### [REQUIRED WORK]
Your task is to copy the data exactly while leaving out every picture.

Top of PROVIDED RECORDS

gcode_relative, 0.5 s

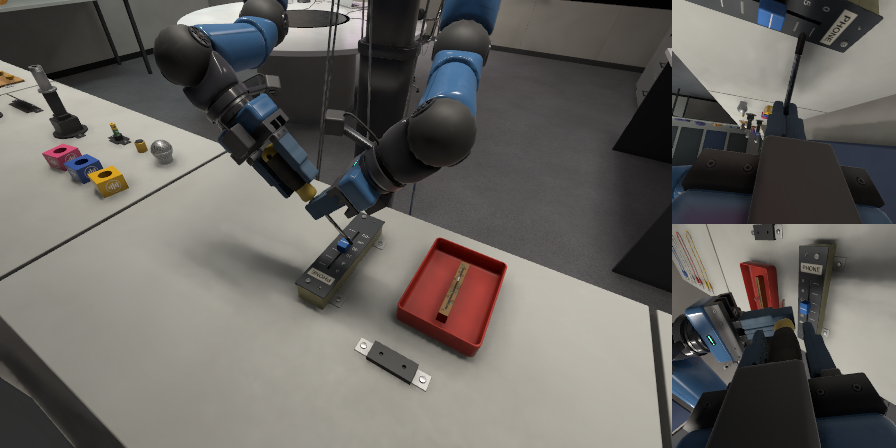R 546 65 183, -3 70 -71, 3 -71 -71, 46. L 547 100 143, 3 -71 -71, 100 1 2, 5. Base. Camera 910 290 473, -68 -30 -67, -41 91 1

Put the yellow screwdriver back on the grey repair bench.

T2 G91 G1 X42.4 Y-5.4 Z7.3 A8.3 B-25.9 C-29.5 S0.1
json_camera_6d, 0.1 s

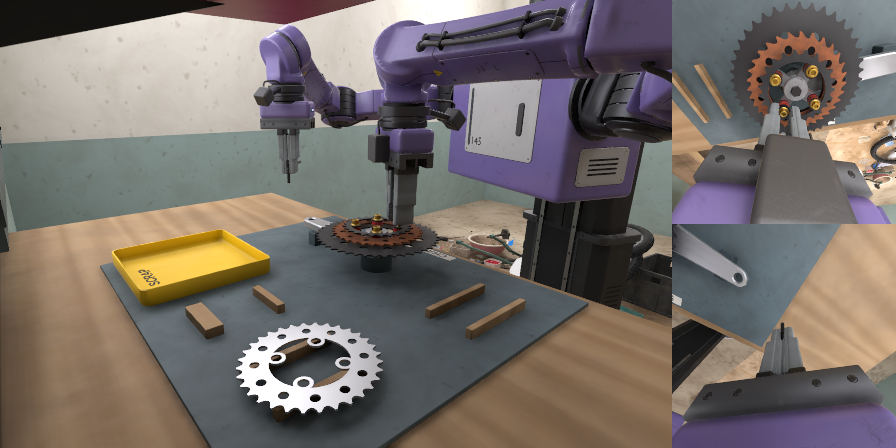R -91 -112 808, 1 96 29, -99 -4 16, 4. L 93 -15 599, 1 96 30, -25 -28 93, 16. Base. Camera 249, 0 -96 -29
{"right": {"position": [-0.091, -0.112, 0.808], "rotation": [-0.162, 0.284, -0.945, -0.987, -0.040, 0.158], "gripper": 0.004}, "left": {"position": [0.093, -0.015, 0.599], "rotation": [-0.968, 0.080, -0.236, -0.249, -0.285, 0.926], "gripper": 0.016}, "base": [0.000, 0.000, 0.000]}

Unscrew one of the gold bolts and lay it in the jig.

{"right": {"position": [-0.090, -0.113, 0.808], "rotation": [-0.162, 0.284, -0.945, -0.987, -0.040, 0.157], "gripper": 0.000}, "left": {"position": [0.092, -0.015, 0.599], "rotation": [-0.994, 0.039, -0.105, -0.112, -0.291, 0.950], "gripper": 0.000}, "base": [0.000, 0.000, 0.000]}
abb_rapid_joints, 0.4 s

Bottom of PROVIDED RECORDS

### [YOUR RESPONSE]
gcode_relative, 0.5 s

R 546 65 183, -3 70 -71, 3 -71 -71, 46. L 547 100 143, 3 -71 -71, 100 1 2, 5. Base. Camera 910 290 473, -68 -30 -67, -41 91 1

Put the yellow screwdriver back on the grey repair bench.

T2 G91 G1 X42.4 Y-5.4 Z7.3 A8.3 B-25.9 C-29.5 S0.1
json_camera_6d, 0.1 s

R -91 -112 808, 1 96 29, -99 -4 16, 4. L 93 -15 599, 1 96 30, -25 -28 93, 16. Base. Camera 249, 0 -96 -29
{"right": {"position": [-0.091, -0.112, 0.808], "rotation": [-0.162, 0.284, -0.945, -0.987, -0.040, 0.158], "gripper": 0.004}, "left": {"position": [0.093, -0.015, 0.599], "rotation": [-0.968, 0.080, -0.236, -0.249, -0.285, 0.926], "gripper": 0.016}, "base": [0.000, 0.000, 0.000]}

Unscrew one of the gold bolts and lay it in the jig.

{"right": {"position": [-0.090, -0.113, 0.808], "rotation": [-0.162, 0.284, -0.945, -0.987, -0.040, 0.157], "gripper": 0.000}, "left": {"position": [0.092, -0.015, 0.599], "rotation": [-0.994, 0.039, -0.105, -0.112, -0.291, 0.950], "gripper": 0.000}, "base": [0.000, 0.000, 0.000]}
abb_rapid_joints, 0.4 s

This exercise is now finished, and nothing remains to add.